Live, Topic-Threaded Conversations

Muskan Sahetai
Developer
Ramblytics turns any two-speaker conversation into structured, actionable notes in real time. It transcribes speech, diarizes who's talking (Speaker A/B), segments the dialogue into topics, and builds "threads" with short summaries, key phrases, and auto-detected action items.
Participants can interact with each thread during or after the call—confirm decisions, assign tasks, answer open questions—and export everything to Markdown/Notion/CSV.
Ideal for meetings, interviews, lectures, and sales calls where "who said what about which topic" matters—without sending audio to the cloud.
Balancing transcription accuracy with latency is critical. Whisper models need to process audio chunks fast enough for "live" feel (~2s lag max), which means optimizing model size, GPU utilization, and chunking strategy without sacrificing quality. We're exploring quantized models and streaming inference to hit our latency targets.
Distinguishing between two speakers in real-world conditions (background noise, overlapping speech, varying distances from mic) is non-trivial. PyAnnote's pretrained models work well in ideal conditions, but we're building custom fine-tuning pipelines and voice embedding strategies to handle edge cases like similar-sounding voices or cross-talk.

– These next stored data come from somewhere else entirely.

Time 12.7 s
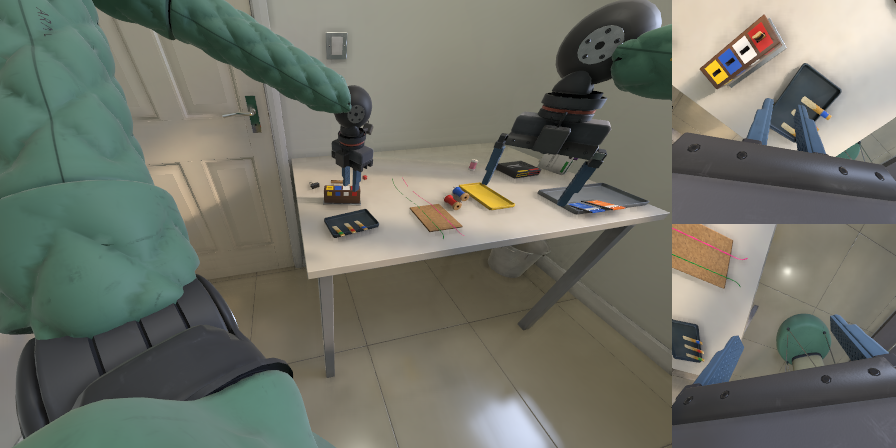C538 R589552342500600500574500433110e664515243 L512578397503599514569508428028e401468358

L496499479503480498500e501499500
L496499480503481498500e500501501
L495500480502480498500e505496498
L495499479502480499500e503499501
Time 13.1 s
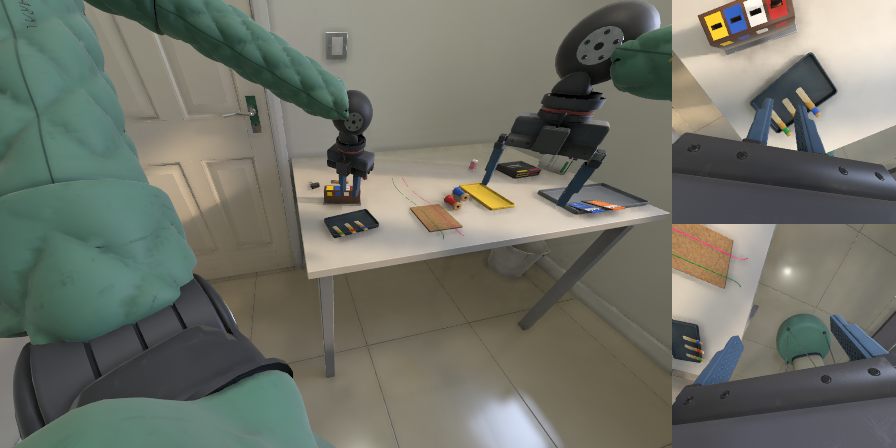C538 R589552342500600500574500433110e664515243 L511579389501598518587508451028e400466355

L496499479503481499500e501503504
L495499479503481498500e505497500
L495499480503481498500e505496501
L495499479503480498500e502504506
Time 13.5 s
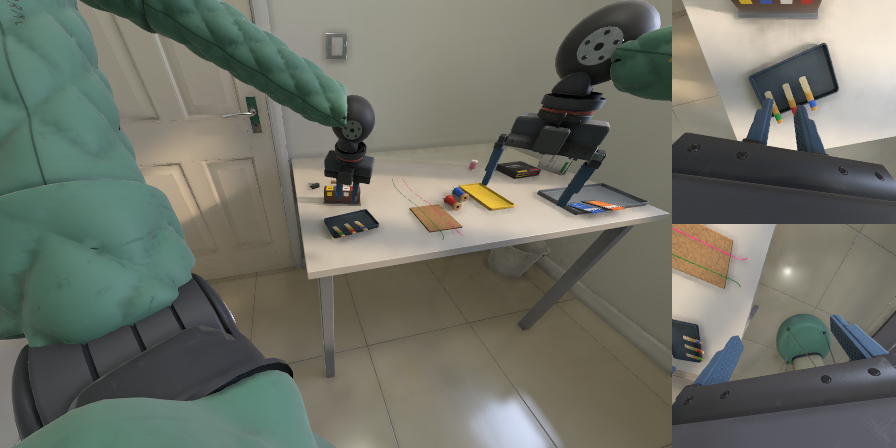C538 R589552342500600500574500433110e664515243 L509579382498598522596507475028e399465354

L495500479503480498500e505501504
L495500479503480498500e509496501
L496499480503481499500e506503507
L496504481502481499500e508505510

Conversations don't have clear chapter breaks. Deciding when to split dialogue into a new "thread" requires semantic understanding of context shifts. We're experimenting with sentence embeddings, sliding-window topic coherence scores, and lightweight LLMs to detect topic boundaries without sending full transcripts to the cloud.
Running everything on-device means no cloud APIs, which is great for privacy but challenging for resource-constrained machines. We need efficient model serving, smart caching, and graceful degradation on lower-end hardware. WebAssembly and ONNX Runtime are being evaluated for browser-based processing.
Automatically detecting tasks, decisions, and questions from natural dialogue requires understanding intent and context. We're building NER (Named Entity Recognition) pipelines combined with rule-based patterns to catch phrases like "let's follow up on..." or "can you send me..." and attribute them to the right speaker.